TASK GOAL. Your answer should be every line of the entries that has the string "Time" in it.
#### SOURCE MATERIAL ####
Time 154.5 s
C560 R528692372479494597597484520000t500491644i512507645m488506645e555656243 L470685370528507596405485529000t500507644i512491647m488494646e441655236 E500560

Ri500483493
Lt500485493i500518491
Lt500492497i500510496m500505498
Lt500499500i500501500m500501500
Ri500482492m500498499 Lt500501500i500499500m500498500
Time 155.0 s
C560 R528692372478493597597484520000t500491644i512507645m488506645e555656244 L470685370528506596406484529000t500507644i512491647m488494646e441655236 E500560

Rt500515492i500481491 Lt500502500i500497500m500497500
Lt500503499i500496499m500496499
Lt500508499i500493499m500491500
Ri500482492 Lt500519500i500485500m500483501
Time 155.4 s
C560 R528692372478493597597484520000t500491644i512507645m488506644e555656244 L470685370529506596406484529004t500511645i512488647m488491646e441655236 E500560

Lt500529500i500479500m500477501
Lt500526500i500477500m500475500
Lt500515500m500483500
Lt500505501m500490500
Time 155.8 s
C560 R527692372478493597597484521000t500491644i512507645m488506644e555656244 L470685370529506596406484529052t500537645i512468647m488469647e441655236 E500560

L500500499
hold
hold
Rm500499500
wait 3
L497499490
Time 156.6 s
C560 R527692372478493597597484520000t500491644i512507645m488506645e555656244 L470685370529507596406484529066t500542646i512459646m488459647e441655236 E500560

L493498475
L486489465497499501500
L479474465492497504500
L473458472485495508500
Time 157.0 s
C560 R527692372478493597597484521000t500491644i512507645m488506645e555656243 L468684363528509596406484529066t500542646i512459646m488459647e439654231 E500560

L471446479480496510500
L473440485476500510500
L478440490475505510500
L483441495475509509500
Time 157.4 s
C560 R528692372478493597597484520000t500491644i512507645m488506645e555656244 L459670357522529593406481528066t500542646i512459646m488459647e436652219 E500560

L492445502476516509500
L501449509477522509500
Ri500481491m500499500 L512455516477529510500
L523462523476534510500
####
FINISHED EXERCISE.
Time 154.5 s
Time 155.0 s
Time 155.4 s
Time 155.8 s
Time 156.6 s
Time 157.0 s
Time 157.4 s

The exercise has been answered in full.